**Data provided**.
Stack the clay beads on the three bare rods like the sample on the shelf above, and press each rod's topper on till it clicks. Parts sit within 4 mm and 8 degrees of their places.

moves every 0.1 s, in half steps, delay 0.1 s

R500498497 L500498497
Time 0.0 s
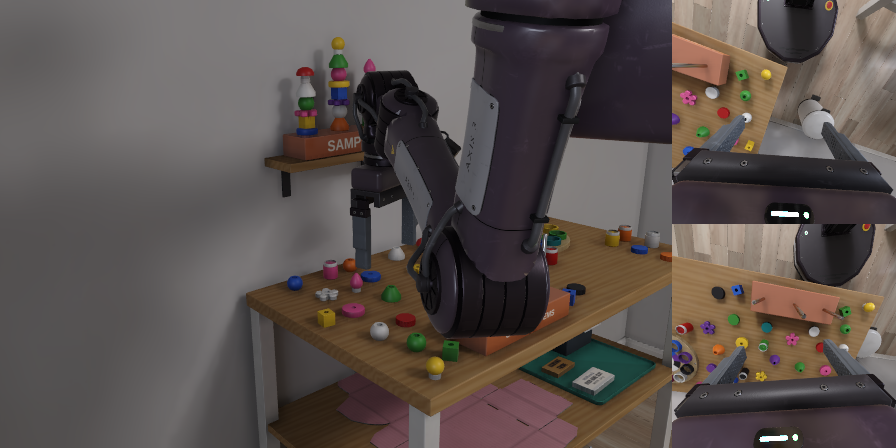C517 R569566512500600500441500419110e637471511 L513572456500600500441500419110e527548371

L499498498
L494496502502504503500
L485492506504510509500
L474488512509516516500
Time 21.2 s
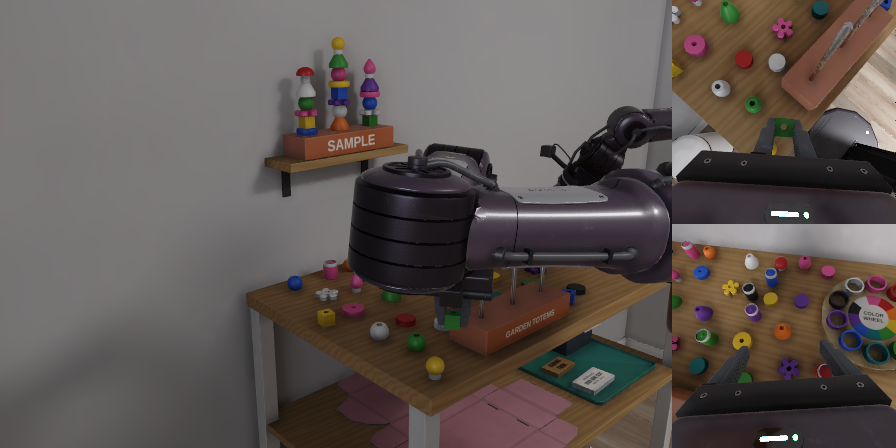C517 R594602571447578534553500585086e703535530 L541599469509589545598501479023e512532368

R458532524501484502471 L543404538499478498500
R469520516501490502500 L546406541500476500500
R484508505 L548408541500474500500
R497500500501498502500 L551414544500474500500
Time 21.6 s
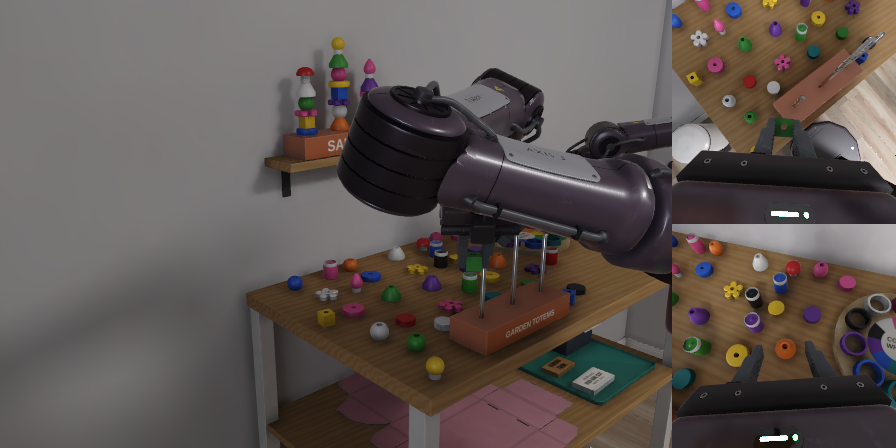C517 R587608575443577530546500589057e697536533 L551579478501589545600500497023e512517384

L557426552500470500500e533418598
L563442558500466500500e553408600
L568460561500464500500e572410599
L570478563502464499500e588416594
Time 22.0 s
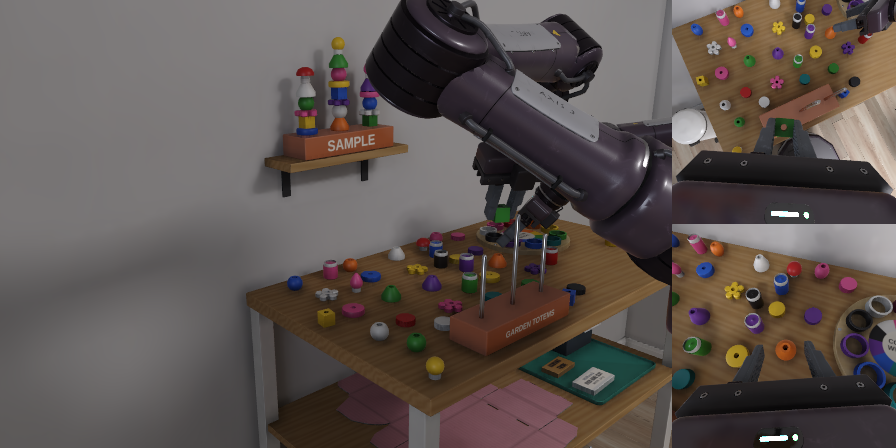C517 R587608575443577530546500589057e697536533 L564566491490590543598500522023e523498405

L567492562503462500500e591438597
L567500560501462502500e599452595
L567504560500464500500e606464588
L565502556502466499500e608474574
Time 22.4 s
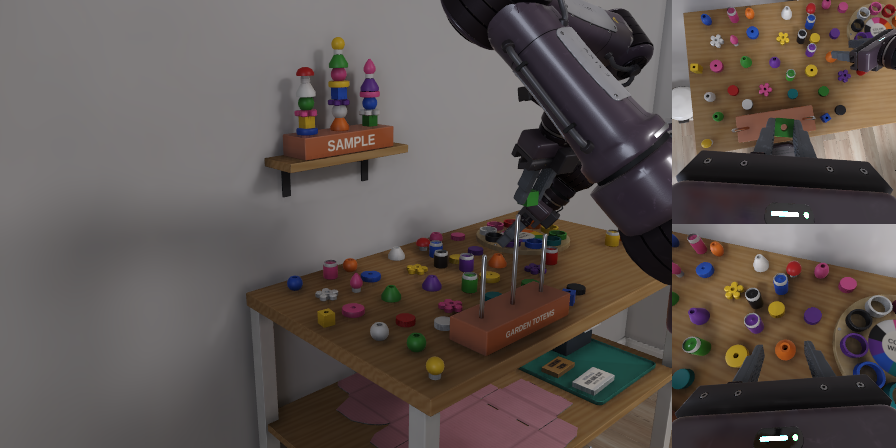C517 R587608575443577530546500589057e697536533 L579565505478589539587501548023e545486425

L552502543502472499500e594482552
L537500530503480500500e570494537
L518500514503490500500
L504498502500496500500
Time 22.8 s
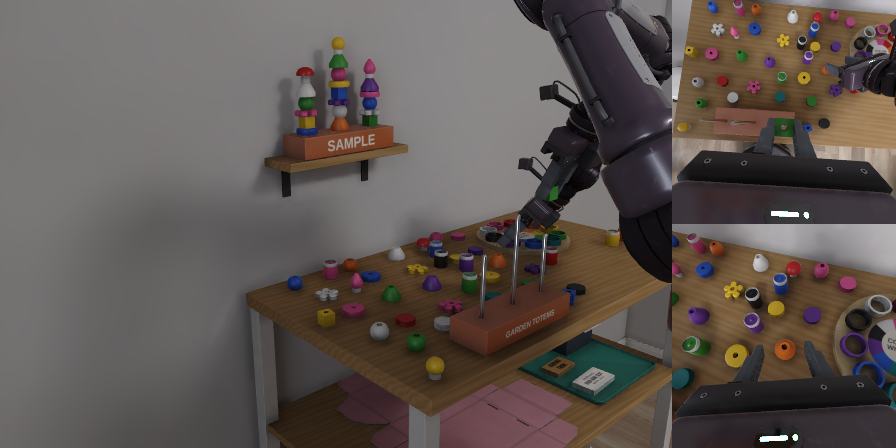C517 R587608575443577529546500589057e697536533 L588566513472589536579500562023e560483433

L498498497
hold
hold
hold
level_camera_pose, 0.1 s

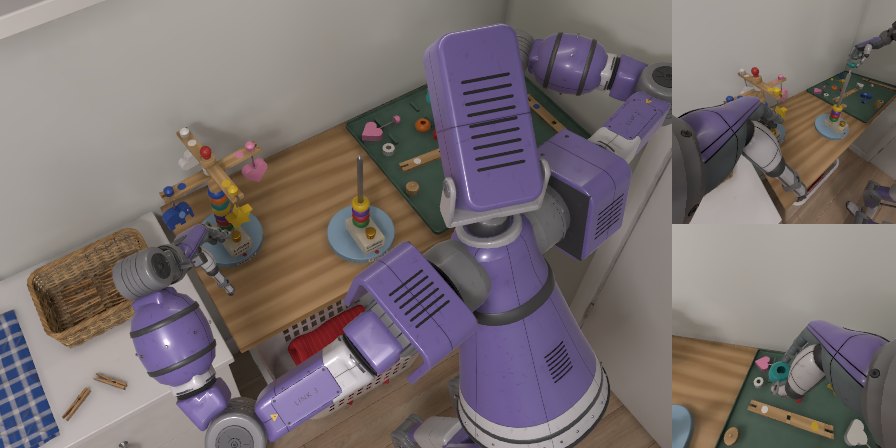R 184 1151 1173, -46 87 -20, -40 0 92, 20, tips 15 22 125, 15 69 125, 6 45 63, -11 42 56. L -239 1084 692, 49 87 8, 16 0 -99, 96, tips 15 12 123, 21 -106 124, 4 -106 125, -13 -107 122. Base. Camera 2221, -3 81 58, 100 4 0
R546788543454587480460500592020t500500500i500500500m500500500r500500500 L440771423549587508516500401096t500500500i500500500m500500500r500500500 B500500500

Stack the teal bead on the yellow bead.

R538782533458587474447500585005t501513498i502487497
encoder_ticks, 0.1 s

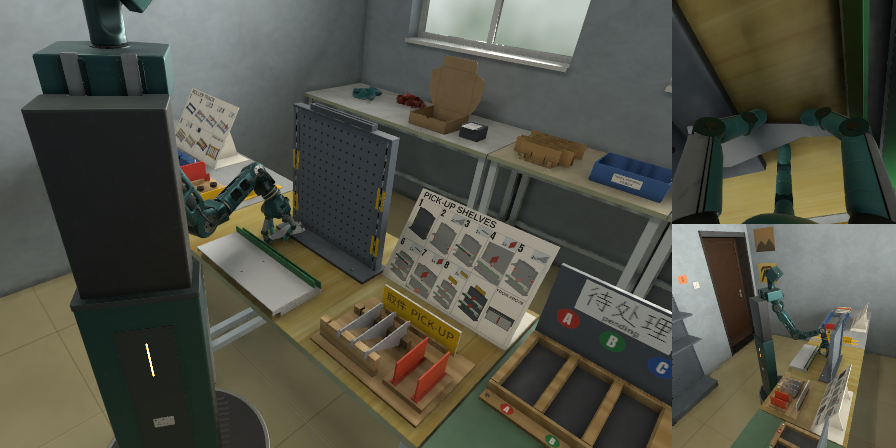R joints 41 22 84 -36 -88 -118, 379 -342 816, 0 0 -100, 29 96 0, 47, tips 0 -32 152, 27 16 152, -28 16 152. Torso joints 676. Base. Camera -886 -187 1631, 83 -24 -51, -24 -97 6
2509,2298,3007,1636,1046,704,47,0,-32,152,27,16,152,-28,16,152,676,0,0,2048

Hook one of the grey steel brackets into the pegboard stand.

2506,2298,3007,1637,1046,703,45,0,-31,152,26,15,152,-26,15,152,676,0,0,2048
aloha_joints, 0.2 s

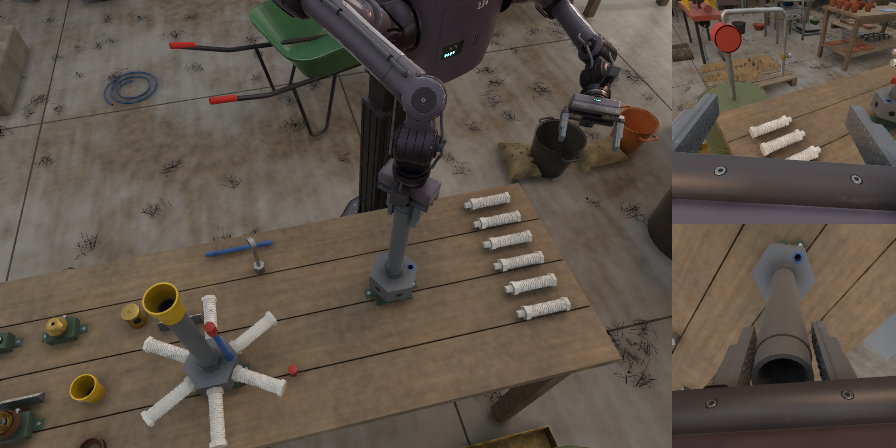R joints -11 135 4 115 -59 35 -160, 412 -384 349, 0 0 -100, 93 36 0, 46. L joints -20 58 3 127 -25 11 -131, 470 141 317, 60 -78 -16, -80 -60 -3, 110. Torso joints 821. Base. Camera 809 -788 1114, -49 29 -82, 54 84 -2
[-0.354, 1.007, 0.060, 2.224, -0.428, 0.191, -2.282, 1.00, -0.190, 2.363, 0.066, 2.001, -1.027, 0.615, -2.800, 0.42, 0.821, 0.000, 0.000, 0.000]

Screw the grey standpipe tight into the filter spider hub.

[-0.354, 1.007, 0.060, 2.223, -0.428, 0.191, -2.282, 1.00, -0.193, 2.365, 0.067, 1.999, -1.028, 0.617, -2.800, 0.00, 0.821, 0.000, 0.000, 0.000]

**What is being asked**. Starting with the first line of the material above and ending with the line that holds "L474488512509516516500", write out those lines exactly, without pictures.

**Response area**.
Stack the clay beads on the three bare rods like the sample on the shelf above, and press each rod's topper on till it clicks. Parts sit within 4 mm and 8 degrees of their places.

moves every 0.1 s, in half steps, delay 0.1 s

R500498497 L500498497
Time 0.0 s
C517 R569566512500600500441500419110e637471511 L513572456500600500441500419110e527548371

L499498498
L494496502502504503500
L485492506504510509500
L474488512509516516500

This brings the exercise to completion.